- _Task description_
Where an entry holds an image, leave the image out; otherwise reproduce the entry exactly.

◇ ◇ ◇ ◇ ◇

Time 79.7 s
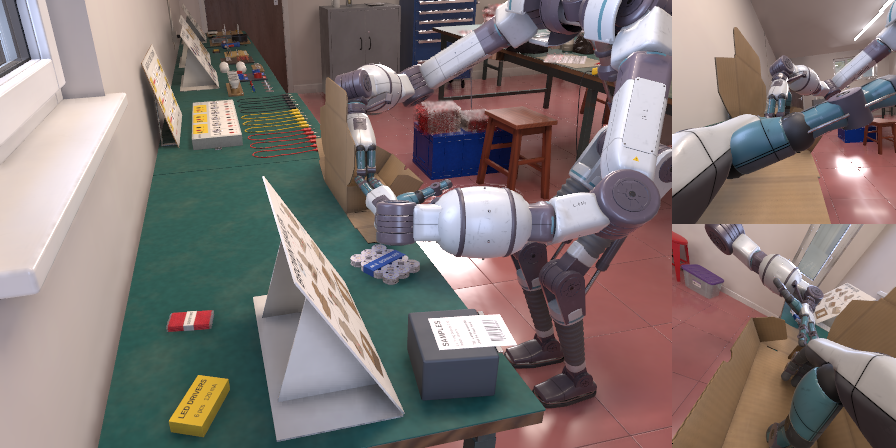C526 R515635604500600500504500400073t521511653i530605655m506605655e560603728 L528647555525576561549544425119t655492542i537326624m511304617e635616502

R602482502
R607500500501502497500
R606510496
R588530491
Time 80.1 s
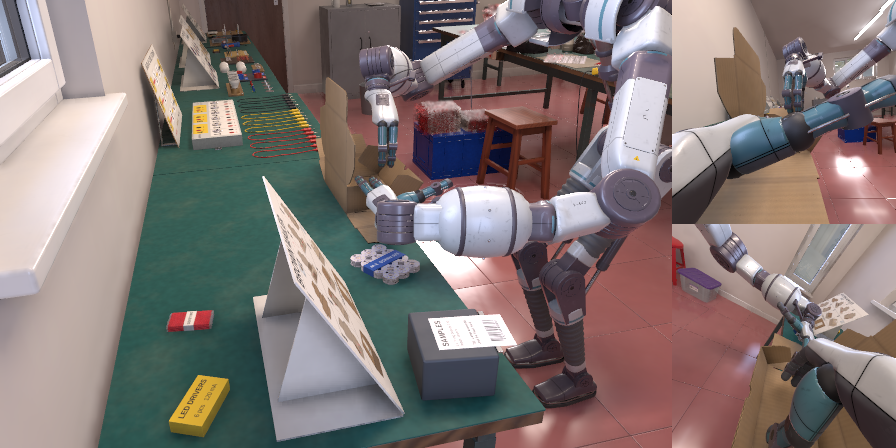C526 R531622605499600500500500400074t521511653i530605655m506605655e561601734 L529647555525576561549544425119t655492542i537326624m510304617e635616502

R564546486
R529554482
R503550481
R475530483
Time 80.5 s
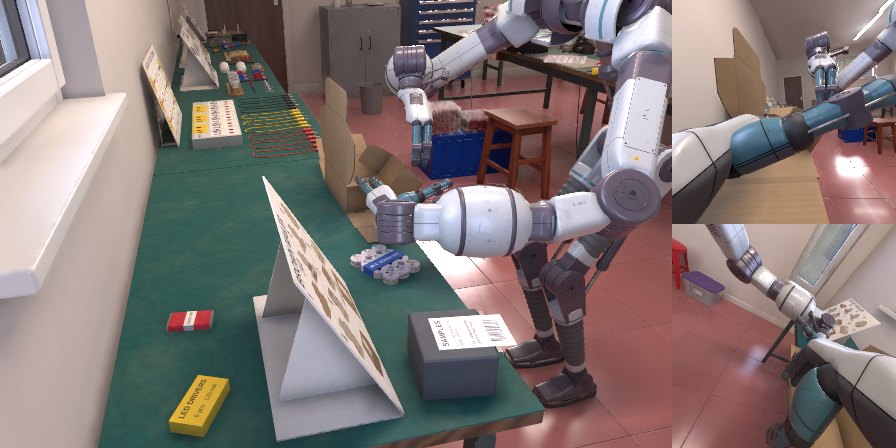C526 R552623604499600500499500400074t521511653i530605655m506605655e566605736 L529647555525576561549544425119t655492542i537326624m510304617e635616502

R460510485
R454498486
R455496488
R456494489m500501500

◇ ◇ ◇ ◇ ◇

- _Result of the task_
Time 79.7 s
C526 R515635604500600500504500400073t521511653i530605655m506605655e560603728 L528647555525576561549544425119t655492542i537326624m511304617e635616502

R602482502
R607500500501502497500
R606510496
R588530491
Time 80.1 s
C526 R531622605499600500500500400074t521511653i530605655m506605655e561601734 L529647555525576561549544425119t655492542i537326624m510304617e635616502

R564546486
R529554482
R503550481
R475530483
Time 80.5 s
C526 R552623604499600500499500400074t521511653i530605655m506605655e566605736 L529647555525576561549544425119t655492542i537326624m510304617e635616502

R460510485
R454498486
R455496488
R456494489m500501500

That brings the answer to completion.